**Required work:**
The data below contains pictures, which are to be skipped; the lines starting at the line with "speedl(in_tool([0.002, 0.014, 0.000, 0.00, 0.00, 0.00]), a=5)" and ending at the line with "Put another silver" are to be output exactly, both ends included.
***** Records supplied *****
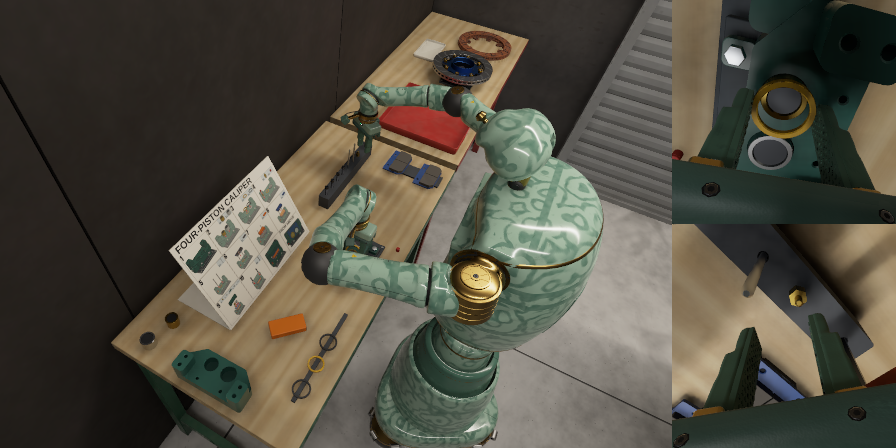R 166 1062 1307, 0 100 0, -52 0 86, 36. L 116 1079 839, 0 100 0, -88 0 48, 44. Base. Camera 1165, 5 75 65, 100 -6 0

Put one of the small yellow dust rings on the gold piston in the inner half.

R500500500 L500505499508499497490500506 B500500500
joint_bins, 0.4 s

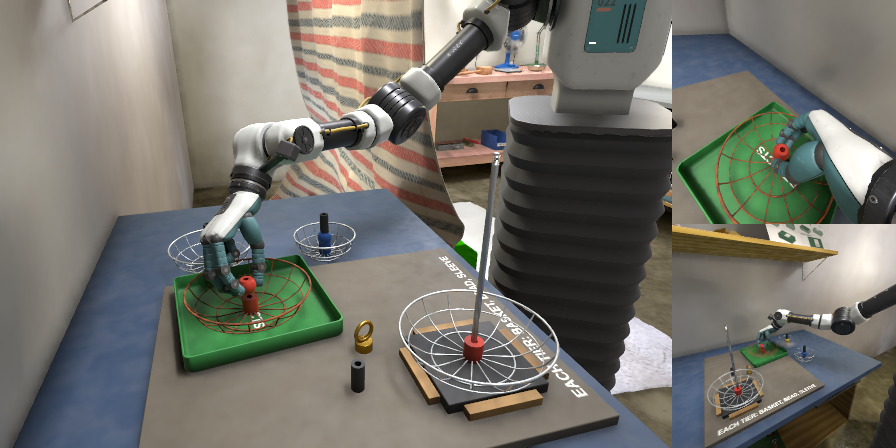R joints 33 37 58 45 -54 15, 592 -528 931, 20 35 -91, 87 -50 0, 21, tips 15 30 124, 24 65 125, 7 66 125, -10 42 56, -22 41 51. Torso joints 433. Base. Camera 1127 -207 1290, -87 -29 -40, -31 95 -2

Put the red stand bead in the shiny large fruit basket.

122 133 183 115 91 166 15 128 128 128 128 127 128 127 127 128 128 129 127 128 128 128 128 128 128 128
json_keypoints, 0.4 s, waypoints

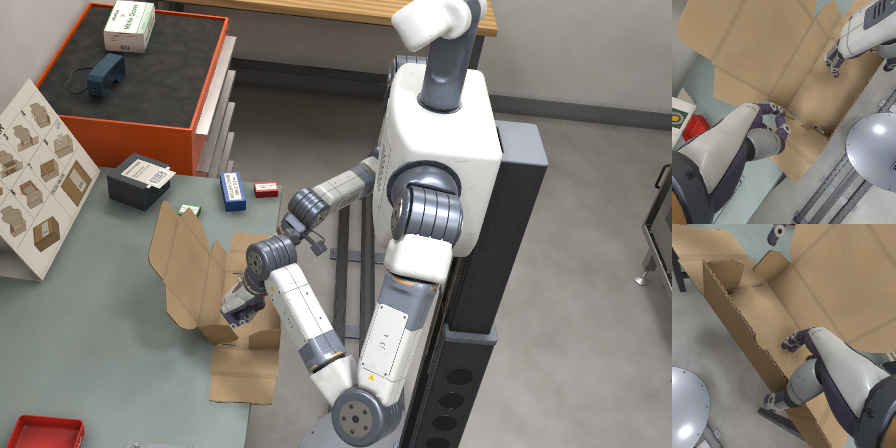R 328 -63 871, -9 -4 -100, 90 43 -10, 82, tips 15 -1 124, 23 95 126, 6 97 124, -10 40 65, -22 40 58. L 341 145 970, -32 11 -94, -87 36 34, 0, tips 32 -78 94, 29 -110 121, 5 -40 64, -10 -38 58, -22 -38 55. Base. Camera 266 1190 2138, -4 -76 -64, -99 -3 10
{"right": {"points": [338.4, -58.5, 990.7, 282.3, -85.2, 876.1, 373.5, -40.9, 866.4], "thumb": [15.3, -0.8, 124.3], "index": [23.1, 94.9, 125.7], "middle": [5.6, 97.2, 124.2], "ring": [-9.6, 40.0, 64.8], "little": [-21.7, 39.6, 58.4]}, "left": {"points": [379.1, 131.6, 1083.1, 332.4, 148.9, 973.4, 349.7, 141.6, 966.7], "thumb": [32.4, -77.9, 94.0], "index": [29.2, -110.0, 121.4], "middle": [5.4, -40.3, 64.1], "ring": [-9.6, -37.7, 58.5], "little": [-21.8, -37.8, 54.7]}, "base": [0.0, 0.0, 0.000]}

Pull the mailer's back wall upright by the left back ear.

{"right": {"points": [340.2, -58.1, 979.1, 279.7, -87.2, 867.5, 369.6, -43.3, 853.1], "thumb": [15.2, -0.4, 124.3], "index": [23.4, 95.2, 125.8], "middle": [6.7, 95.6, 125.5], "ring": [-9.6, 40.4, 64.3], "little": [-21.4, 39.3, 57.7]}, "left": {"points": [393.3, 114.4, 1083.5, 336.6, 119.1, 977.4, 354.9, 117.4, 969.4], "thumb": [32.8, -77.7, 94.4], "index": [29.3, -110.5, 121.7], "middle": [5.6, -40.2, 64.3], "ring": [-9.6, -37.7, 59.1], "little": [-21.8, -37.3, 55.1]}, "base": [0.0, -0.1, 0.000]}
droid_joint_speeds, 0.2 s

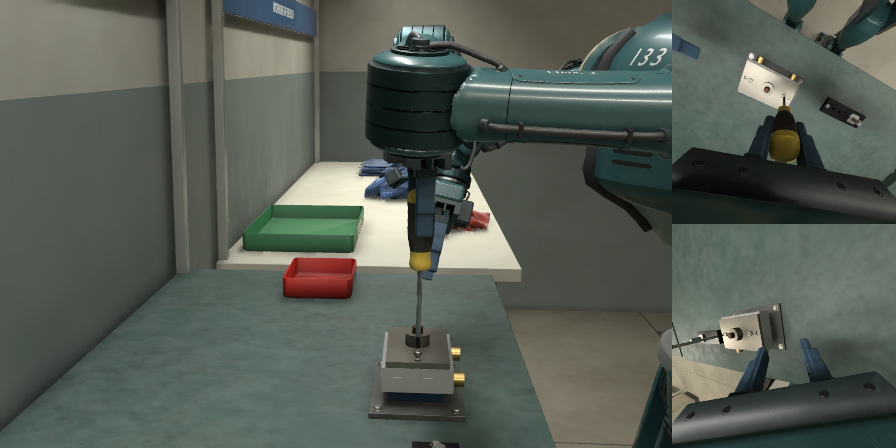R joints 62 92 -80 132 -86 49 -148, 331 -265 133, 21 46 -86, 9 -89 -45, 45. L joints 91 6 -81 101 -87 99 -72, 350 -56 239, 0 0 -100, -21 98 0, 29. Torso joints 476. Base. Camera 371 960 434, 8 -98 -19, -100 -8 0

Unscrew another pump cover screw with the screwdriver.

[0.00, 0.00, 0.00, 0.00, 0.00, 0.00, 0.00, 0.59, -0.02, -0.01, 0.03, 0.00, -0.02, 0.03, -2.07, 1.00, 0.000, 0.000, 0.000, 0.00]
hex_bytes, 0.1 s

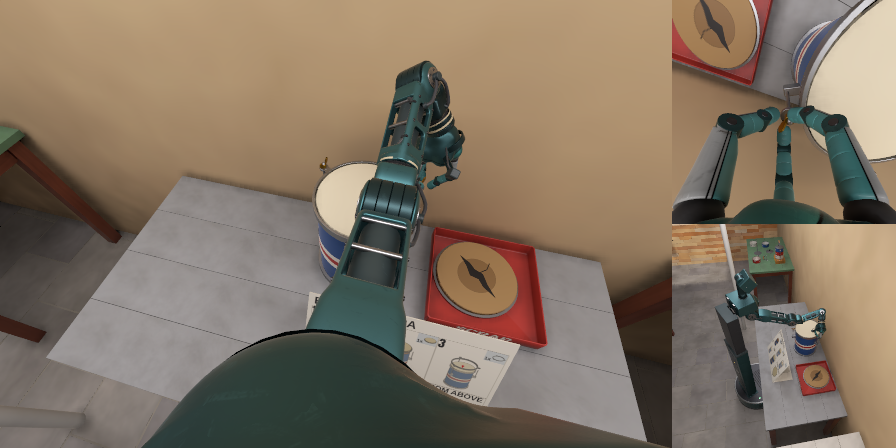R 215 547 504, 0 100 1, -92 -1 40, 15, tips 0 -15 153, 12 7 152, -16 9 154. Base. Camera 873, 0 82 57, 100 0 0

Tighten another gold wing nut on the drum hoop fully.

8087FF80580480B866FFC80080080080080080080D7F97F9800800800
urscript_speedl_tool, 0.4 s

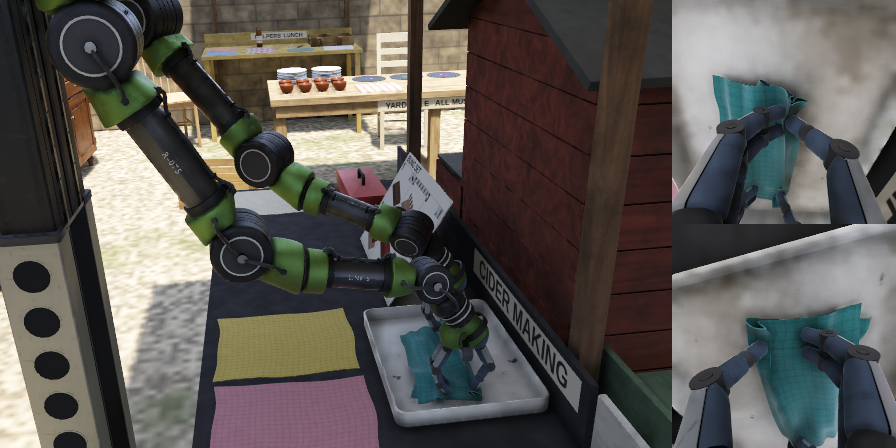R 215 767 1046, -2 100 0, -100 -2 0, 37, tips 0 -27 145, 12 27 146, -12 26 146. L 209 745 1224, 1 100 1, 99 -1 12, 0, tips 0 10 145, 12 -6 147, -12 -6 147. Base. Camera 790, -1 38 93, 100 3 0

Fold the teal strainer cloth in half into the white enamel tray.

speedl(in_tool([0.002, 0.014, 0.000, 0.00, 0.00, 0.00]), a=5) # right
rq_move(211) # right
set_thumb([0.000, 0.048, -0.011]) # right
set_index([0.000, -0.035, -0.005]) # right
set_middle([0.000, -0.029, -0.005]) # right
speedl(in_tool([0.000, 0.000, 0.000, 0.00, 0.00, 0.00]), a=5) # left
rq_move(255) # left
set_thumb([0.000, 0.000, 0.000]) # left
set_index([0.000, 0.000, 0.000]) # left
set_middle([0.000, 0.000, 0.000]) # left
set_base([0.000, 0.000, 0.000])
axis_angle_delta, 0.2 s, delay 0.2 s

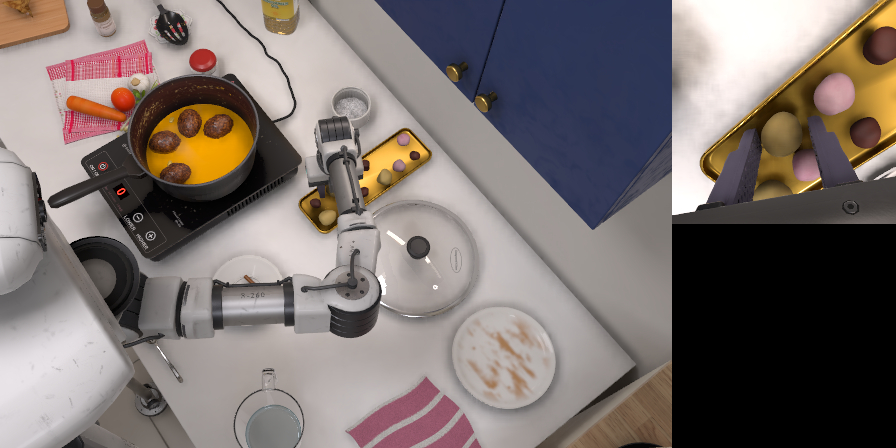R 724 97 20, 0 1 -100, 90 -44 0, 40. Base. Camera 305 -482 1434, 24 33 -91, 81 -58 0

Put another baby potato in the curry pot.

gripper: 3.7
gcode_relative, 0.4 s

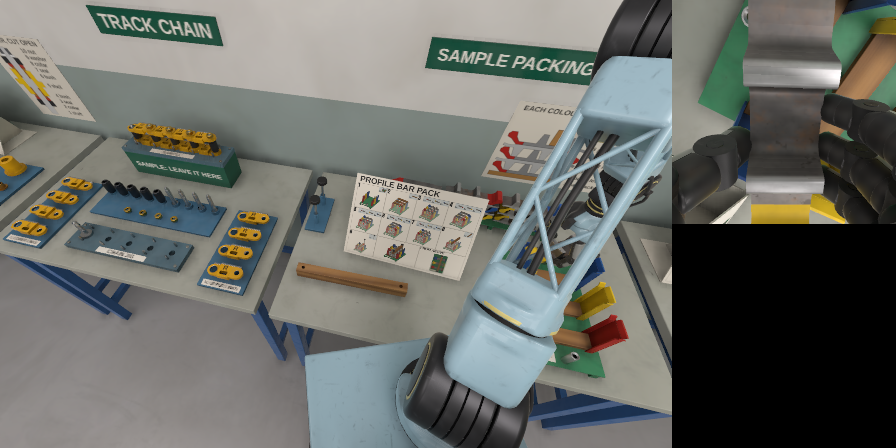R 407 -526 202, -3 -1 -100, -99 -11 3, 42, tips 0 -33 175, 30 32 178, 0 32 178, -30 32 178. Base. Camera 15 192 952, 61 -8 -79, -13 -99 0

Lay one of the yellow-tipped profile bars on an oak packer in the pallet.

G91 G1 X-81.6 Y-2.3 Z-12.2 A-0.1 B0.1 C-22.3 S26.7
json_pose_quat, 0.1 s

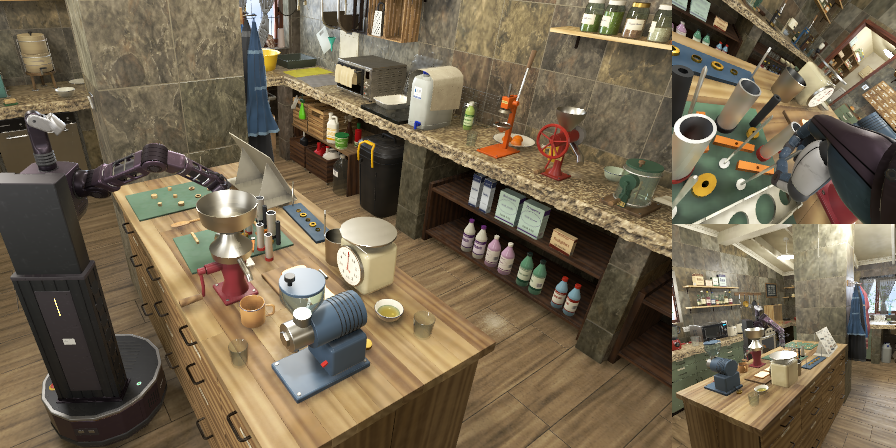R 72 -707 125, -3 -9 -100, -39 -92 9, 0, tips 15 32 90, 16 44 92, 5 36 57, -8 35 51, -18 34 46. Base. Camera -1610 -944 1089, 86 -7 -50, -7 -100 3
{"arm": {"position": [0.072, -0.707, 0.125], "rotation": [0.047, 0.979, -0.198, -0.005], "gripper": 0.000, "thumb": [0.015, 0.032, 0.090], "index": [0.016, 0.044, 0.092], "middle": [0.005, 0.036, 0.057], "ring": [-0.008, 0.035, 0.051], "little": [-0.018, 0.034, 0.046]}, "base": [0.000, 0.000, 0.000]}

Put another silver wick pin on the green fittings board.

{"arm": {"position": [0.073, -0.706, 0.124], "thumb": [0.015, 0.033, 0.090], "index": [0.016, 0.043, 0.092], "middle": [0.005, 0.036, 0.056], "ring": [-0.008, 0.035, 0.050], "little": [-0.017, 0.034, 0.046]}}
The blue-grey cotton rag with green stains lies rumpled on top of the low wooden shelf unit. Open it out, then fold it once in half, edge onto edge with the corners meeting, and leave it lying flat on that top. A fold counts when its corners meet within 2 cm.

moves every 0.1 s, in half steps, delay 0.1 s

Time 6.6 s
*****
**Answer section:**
speedl(in_tool([0.002, 0.014, 0.000, 0.00, 0.00, 0.00]), a=5) # right
rq_move(211) # right
set_thumb([0.000, 0.048, -0.011]) # right
set_index([0.000, -0.035, -0.005]) # right
set_middle([0.000, -0.029, -0.005]) # right
speedl(in_tool([0.000, 0.000, 0.000, 0.00, 0.00, 0.00]), a=5) # left
rq_move(255) # left
set_thumb([0.000, 0.000, 0.000]) # left
set_index([0.000, 0.000, 0.000]) # left
set_middle([0.000, 0.000, 0.000]) # left
set_base([0.000, 0.000, 0.000])
axis_angle_delta, 0.2 s, delay 0.2 s

R 724 97 20, 0 1 -100, 90 -44 0, 40. Base. Camera 305 -482 1434, 24 33 -91, 81 -58 0

Put another baby potato in the curry pot.

gripper: 3.7
gcode_relative, 0.4 s

R 407 -526 202, -3 -1 -100, -99 -11 3, 42, tips 0 -33 175, 30 32 178, 0 32 178, -30 32 178. Base. Camera 15 192 952, 61 -8 -79, -13 -99 0

Lay one of the yellow-tipped profile bars on an oak packer in the pallet.

G91 G1 X-81.6 Y-2.3 Z-12.2 A-0.1 B0.1 C-22.3 S26.7
json_pose_quat, 0.1 s

R 72 -707 125, -3 -9 -100, -39 -92 9, 0, tips 15 32 90, 16 44 92, 5 36 57, -8 35 51, -18 34 46. Base. Camera -1610 -944 1089, 86 -7 -50, -7 -100 3
{"arm": {"position": [0.072, -0.707, 0.125], "rotation": [0.047, 0.979, -0.198, -0.005], "gripper": 0.000, "thumb": [0.015, 0.032, 0.090], "index": [0.016, 0.044, 0.092], "middle": [0.005, 0.036, 0.057], "ring": [-0.008, 0.035, 0.051], "little": [-0.018, 0.034, 0.046]}, "base": [0.000, 0.000, 0.000]}

Put another silver wick pin on the green fittings board.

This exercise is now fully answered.